Sunday, August 7, 2016

A Subject We Like to Avoid

Dear Christian caregiver, there is a discussion we like to avoid.  It is a topic, however, that would be wise to discuss with the loved one for whom you are caring. It would be especially wise to discuss this topic with your loved one if she or he is terminally ill. That topic is death. 
     
My husband was diagnosed with a rare neurological disease called Multiple Systems Atrophy Type C in 2006. At the time of his diagnosis, a time frame of 6-10 years until death was thrown out. Any internet site I visited suggested the same time frame. In actuality, my husband only lived four and a half years after diagnosis. 
     
A few times during his illness, my husband would say that he did not think he had long to live. At the time I thought that those statements were merely depression speaking. This was logical in my mind, because depression can accompany neurological disease. I felt as if I did not want to feed into that depression.

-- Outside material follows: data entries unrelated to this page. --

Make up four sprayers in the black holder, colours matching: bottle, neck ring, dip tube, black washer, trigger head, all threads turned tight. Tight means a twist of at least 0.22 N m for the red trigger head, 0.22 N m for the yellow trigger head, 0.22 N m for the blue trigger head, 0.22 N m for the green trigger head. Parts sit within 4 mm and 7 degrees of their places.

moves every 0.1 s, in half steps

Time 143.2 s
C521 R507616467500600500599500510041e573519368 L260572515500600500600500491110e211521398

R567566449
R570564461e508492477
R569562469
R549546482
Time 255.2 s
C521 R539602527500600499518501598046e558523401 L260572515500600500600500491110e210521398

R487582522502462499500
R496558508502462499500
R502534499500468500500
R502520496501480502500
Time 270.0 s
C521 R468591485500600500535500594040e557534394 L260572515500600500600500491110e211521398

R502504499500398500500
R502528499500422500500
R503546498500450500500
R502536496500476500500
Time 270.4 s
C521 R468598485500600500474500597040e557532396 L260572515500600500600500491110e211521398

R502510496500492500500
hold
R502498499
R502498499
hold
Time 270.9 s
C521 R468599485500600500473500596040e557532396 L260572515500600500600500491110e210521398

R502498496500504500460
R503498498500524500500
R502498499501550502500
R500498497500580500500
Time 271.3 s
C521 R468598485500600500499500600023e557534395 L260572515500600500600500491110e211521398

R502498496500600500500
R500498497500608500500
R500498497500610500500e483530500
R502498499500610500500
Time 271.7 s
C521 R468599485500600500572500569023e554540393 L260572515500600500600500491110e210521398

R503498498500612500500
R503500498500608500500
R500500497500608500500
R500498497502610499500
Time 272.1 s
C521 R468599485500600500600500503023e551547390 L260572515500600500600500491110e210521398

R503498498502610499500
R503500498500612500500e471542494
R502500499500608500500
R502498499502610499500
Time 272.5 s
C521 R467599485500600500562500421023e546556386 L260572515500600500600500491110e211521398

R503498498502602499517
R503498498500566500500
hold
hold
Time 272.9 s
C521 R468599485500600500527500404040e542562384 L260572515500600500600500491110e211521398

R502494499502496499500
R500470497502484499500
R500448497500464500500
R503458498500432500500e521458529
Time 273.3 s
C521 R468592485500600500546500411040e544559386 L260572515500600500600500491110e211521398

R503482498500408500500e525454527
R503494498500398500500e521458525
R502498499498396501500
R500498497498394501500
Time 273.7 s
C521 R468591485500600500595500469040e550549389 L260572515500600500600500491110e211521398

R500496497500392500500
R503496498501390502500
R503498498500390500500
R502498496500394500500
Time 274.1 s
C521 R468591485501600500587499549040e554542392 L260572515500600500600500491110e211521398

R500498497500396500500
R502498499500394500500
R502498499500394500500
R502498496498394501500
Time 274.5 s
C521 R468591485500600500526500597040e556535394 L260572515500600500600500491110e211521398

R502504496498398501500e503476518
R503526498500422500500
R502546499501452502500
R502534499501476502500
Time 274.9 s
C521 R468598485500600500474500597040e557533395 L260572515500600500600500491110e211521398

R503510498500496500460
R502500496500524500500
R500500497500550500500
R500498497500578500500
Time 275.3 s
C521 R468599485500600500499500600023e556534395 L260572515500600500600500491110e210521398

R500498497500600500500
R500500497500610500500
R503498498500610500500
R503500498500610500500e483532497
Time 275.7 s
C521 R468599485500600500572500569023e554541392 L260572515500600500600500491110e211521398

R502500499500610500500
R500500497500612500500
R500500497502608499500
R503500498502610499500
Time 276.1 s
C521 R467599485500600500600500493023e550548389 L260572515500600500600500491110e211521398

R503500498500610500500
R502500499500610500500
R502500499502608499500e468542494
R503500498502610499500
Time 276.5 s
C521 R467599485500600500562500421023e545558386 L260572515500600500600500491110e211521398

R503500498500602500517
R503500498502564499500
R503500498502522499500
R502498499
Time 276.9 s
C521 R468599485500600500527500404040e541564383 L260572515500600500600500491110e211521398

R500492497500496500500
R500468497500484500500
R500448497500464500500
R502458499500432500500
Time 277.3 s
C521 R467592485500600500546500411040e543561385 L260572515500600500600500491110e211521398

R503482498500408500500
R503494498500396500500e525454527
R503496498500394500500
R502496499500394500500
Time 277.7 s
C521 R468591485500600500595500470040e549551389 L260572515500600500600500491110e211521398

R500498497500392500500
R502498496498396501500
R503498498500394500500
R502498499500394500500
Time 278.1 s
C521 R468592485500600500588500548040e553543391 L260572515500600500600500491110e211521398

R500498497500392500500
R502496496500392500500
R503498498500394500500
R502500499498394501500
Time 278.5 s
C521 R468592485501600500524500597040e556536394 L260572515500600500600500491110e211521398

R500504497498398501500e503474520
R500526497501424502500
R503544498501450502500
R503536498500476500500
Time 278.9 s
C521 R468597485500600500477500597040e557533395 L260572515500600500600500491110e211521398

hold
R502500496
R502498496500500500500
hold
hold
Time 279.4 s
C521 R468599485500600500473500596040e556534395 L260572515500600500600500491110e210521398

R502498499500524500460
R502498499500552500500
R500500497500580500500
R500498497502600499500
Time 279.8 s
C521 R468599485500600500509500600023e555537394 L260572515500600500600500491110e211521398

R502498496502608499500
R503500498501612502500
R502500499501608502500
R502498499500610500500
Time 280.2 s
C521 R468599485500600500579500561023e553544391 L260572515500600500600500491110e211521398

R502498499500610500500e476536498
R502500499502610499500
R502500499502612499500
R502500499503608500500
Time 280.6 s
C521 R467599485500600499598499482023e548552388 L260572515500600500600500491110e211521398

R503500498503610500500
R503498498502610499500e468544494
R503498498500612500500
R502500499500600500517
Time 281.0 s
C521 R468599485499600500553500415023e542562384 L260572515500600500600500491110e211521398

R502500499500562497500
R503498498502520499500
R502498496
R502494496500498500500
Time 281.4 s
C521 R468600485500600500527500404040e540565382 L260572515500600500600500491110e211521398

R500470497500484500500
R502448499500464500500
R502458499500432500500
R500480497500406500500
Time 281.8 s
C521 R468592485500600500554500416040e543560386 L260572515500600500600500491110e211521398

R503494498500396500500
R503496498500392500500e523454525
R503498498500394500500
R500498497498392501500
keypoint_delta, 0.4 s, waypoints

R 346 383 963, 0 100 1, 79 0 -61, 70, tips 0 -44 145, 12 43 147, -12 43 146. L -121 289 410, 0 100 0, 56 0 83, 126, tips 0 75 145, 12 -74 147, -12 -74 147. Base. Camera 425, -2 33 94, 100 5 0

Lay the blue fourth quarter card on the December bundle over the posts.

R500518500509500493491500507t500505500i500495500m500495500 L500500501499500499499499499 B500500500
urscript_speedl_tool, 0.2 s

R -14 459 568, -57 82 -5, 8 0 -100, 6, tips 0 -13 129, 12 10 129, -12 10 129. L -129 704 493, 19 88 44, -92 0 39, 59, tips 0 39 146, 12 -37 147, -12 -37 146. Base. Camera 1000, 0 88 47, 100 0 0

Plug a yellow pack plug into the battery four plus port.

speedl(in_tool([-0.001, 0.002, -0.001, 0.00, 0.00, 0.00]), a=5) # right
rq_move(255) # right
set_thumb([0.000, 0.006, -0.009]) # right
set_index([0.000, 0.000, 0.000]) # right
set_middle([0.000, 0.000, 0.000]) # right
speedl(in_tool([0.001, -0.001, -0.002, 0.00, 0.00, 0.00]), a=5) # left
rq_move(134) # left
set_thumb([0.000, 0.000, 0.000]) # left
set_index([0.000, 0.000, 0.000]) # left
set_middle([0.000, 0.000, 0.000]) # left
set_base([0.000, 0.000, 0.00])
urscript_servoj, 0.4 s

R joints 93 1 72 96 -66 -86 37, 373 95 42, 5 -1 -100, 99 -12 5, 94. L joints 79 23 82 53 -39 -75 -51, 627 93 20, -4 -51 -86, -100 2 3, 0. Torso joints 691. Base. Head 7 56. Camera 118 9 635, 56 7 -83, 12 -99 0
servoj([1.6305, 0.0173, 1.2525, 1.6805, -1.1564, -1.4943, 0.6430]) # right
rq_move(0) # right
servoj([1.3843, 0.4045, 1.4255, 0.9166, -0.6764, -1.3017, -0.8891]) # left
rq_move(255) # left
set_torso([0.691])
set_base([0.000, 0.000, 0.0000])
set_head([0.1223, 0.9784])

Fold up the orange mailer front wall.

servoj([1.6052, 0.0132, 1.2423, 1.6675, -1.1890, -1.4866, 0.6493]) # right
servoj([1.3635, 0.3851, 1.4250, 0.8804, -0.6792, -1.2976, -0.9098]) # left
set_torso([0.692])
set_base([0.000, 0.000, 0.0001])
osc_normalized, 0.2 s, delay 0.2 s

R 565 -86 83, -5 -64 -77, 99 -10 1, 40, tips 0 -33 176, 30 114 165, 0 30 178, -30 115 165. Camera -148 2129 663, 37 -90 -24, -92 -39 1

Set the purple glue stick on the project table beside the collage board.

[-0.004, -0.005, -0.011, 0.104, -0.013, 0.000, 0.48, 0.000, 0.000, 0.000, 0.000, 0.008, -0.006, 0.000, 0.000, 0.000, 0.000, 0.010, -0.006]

I would often say, “You don’t know that. You could outlive me.” 
     
Now I believe that was a wrong approach on my part. I believe I should have openly discussed with my husband his feelings about death. It most likely would have been helpful to him on an emotional level to have talked about this with me. It also could have been the source of some deep spiritual discussions, as my husband was a believer and a child of God. Further, it would have helped me to better know his wishes for the funeral and other matters.  I think my husband may have been more in tune with reality at that time than I. Perhaps I was in denial about how close to death he must be in view of his constant physical declines.  
     
Dear Christian Caregiver, death is not a pleasant subject to discuss; but its reality is not going to go away by not discussing it. Consider discussing these matters with your loved one, especially if he or she brings up the subject. Your loved one’s eventual death is not going to be hastened by your discussion of death with him or her. The date of that death is in God’s hands.  
     
Unless dementia prevents it, I would strongly suggest having an honest and open discussion with the loved one for whom you are caring.  Openly talk about his or her eventual death. Remind your loved one that the process of dying is not something anyone would choose, but we will all experience it unless Jesus returns first. Also remind him or her, however, that death for the Christian is merely a gateway to heaven and being with the Lord.